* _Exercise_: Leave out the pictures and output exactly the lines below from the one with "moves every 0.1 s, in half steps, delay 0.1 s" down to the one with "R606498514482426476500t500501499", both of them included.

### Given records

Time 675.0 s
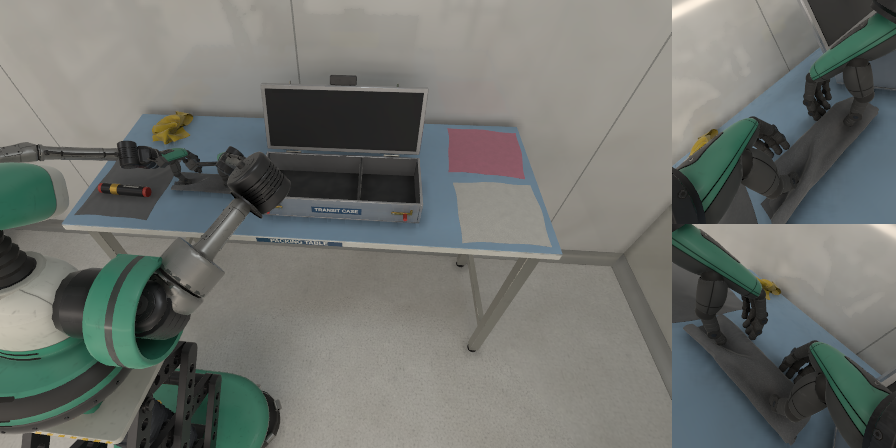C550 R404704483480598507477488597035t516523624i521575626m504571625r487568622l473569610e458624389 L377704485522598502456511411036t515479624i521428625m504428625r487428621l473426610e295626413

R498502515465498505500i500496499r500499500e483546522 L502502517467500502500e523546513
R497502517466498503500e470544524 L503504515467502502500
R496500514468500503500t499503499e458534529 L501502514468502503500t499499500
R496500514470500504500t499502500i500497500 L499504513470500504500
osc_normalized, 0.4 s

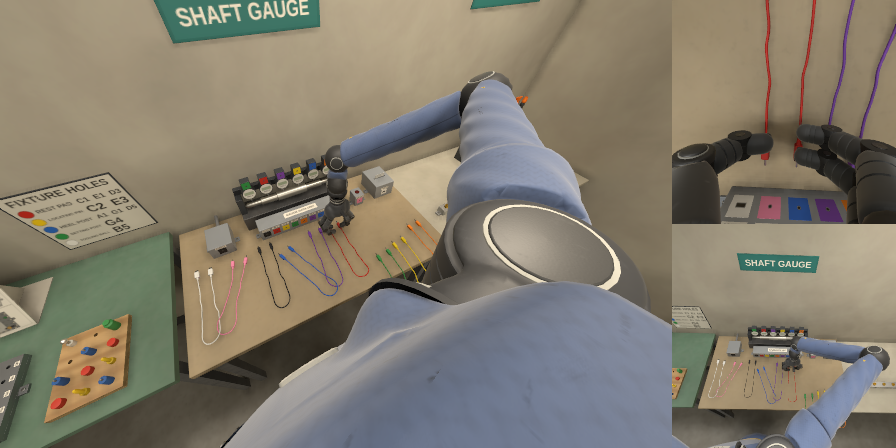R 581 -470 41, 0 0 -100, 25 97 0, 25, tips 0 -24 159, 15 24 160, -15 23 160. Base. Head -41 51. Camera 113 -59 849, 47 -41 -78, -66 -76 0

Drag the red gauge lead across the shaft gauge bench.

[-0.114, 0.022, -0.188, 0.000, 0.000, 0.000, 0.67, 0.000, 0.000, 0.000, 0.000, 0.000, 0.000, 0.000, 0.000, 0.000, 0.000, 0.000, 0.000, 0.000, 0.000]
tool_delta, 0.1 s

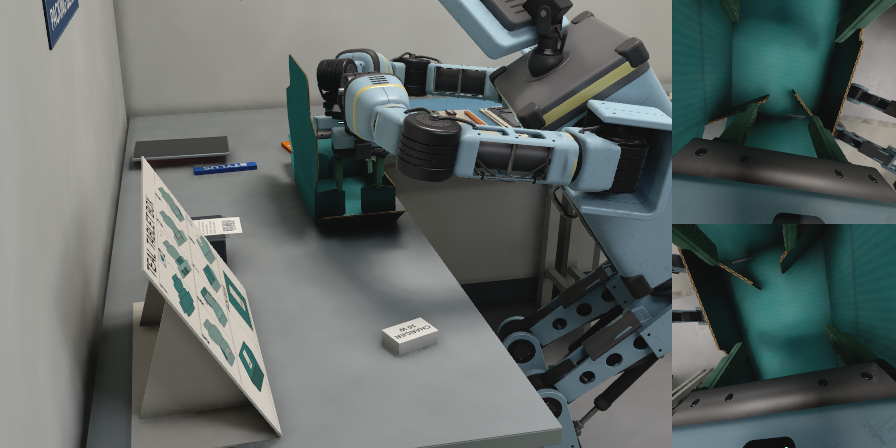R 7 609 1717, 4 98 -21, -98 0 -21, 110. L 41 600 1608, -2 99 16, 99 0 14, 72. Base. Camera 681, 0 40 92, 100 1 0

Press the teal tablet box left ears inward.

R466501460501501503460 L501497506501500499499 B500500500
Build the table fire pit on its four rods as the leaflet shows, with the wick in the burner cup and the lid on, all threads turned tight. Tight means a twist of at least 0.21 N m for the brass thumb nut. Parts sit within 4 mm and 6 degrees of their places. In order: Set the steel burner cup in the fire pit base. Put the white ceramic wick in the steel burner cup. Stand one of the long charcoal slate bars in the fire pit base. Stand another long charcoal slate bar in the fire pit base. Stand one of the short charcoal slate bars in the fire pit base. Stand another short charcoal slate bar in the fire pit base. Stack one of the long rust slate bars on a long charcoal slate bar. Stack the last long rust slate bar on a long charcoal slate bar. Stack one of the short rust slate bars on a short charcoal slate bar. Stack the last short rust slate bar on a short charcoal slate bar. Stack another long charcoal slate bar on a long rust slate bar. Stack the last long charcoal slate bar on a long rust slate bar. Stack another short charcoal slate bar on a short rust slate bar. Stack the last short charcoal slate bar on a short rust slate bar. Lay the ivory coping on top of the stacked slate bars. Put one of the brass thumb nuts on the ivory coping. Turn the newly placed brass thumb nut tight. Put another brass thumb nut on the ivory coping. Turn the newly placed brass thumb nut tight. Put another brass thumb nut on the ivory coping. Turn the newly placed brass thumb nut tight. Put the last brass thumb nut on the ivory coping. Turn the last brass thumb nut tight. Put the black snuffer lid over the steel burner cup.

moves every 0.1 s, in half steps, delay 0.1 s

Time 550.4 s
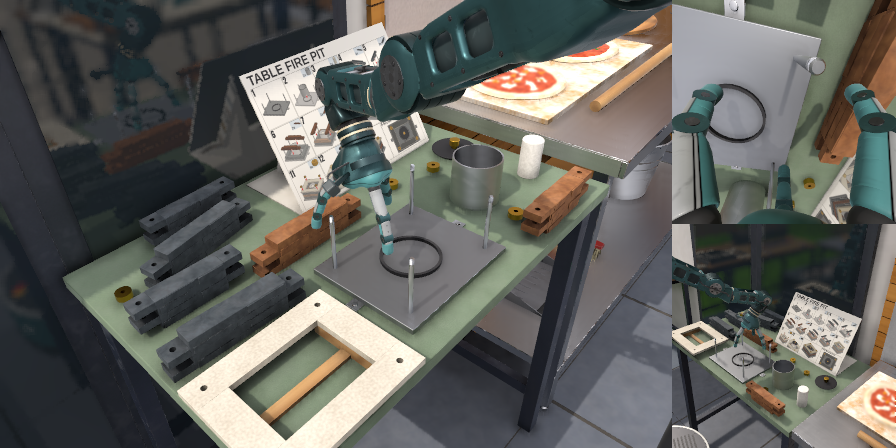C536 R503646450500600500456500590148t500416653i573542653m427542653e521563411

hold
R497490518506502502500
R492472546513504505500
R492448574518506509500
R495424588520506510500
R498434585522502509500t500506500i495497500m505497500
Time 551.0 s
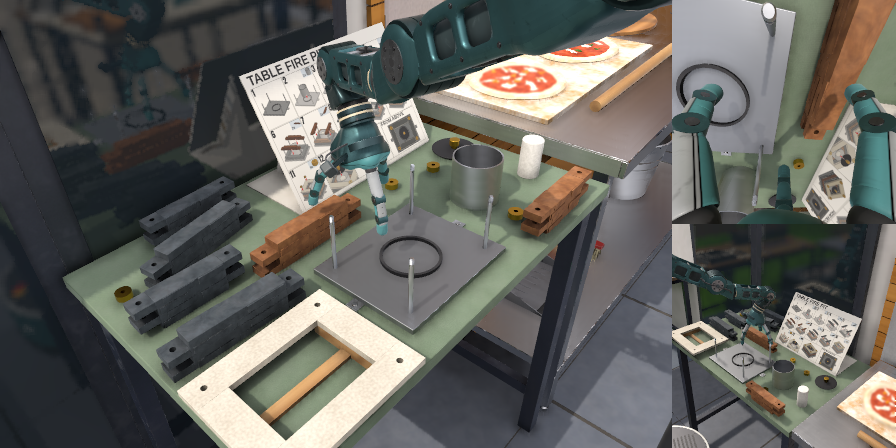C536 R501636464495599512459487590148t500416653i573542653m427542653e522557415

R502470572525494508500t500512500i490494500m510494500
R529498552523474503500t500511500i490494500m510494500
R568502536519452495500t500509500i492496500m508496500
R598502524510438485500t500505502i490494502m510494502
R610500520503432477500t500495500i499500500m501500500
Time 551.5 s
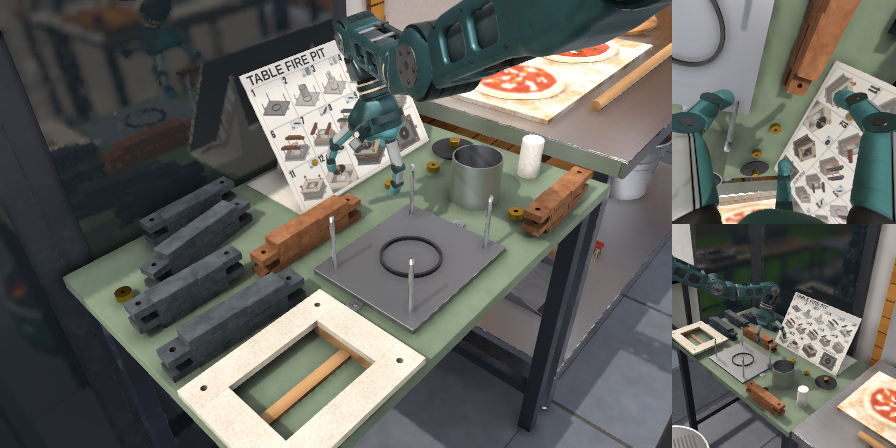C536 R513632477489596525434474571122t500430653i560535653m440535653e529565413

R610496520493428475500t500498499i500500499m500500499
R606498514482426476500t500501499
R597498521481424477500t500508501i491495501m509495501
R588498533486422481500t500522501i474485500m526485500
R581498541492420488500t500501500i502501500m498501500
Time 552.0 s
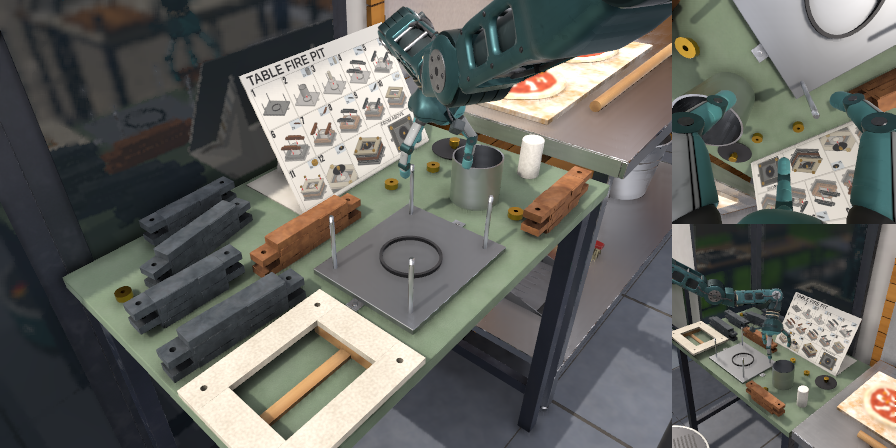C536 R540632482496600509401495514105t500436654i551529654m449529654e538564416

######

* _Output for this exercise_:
moves every 0.1 s, in half steps, delay 0.1 s

Time 550.4 s
C536 R503646450500600500456500590148t500416653i573542653m427542653e521563411

hold
R497490518506502502500
R492472546513504505500
R492448574518506509500
R495424588520506510500
R498434585522502509500t500506500i495497500m505497500
Time 551.0 s
C536 R501636464495599512459487590148t500416653i573542653m427542653e522557415

R502470572525494508500t500512500i490494500m510494500
R529498552523474503500t500511500i490494500m510494500
R568502536519452495500t500509500i492496500m508496500
R598502524510438485500t500505502i490494502m510494502
R610500520503432477500t500495500i499500500m501500500
Time 551.5 s
C536 R513632477489596525434474571122t500430653i560535653m440535653e529565413

R610496520493428475500t500498499i500500499m500500499
R606498514482426476500t500501499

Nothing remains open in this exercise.